Metadata-Version: 2.1
Name: parallel-wavegan
Version: 0.4.0
Summary: Parallel WaveGAN implementation
Home-page: http://github.com/kan-bayashi/ParallelWaveGAN
Author: Tomoki Hayashi
Author-email: hayashi.tomoki@g.sp.m.is.nagoya-u.ac.jp
License: MIT License
Description: # Parallel WaveGAN (+ MelGAN & Multi-band MelGAN) implementation with Pytorch
        
        ![](https://github.com/kan-bayashi/ParallelWaveGAN/workflows/CI/badge.svg) [![](https://img.shields.io/pypi/v/parallel-wavegan)](https://pypi.org/project/parallel-wavegan/) ![](https://img.shields.io/pypi/pyversions/parallel-wavegan) ![](https://img.shields.io/pypi/l/parallel-wavegan) [![Open In Colab](https://colab.research.google.com/assets/colab-badge.svg)](https://colab.research.google.com/github/espnet/notebook/blob/master/tts_realtime_demo.ipynb)
        
        This repository provides **UNOFFICIAL** [Parallel WaveGAN](https://arxiv.org/abs/1910.11480), [MelGAN](https://arxiv.org/abs/1910.06711), and [Multi-band MelGAN](https://arxiv.org/abs/2005.05106) implementations with Pytorch.  
        You can combine these state-of-the-art non-autoregressive models to build your own great vocoder!
        
        Please check our samples in [our demo HP](https://kan-bayashi.github.io/ParallelWaveGAN).
        
        ![](https://user-images.githubusercontent.com/22779813/68081503-4b8fcf00-fe52-11e9-8791-e02851220355.png)
        
        > Source of the figure: https://arxiv.org/pdf/1910.11480.pdf
        
        The goal of this repository is to provide real-time neural vocoder, which is compatible with [ESPnet-TTS](https://github.com/espnet/espnet).
        
        You can try the real-time end-to-end text-to-speech demonstration in Google Colab!
        
        [![Open In Colab](https://colab.research.google.com/assets/colab-badge.svg)](https://colab.research.google.com/github/espnet/notebook/blob/master/tts_realtime_demo.ipynb)
        
        ## What's new
        
        - 2020/05/22 **(New!)** [LJSpeech multi-band MelGAN pretrained model](#Results) is available!
        - 2020/05/16 **(New!)** [Multi-band MelGAN](https://arxiv.org/abs/2005.05106) is available!
        - 2020/03/25 [LibriTTS pretrained models](#Results) are available!

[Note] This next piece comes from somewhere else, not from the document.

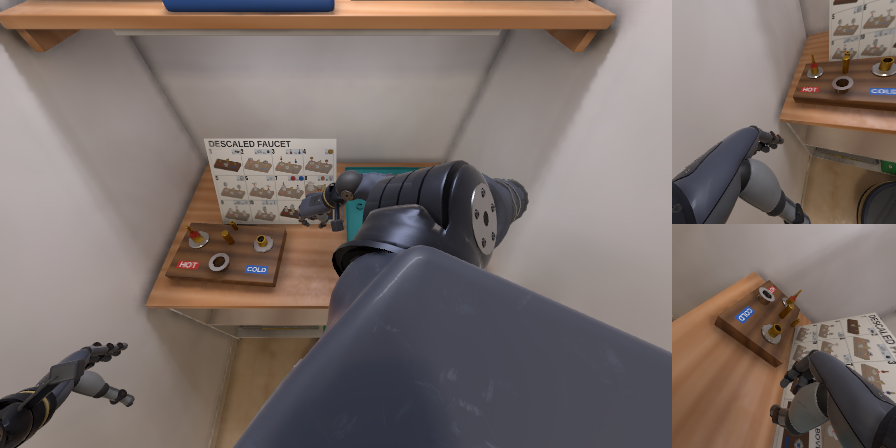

        - 2020/03/17 [Tensorflow conversion example notebook](https://github.com/kan-bayashi/ParallelWaveGAN/blob/master/notebooks/convert_melgan_from_pytorch_to_tensorflow.ipynb) is available (Thanks, [@dathudeptrai](https://github.com/dathudeptrai))!
        - 2020/03/16 [LibriTTS recipe](https://github.com/kan-bayashi/ParallelWaveGAN/blob/master/egs/libritts/voc1) is available!
        - 2020/03/12 [PWG G + MelGAN D + STFT-loss samples](#Results) are available!
        - 2020/03/12 Multi-speaker English recipe [egs/vctk/voc1](https://github.com/kan-bayashi/ParallelWaveGAN/blob/master/egs/vctk/voc1) is available!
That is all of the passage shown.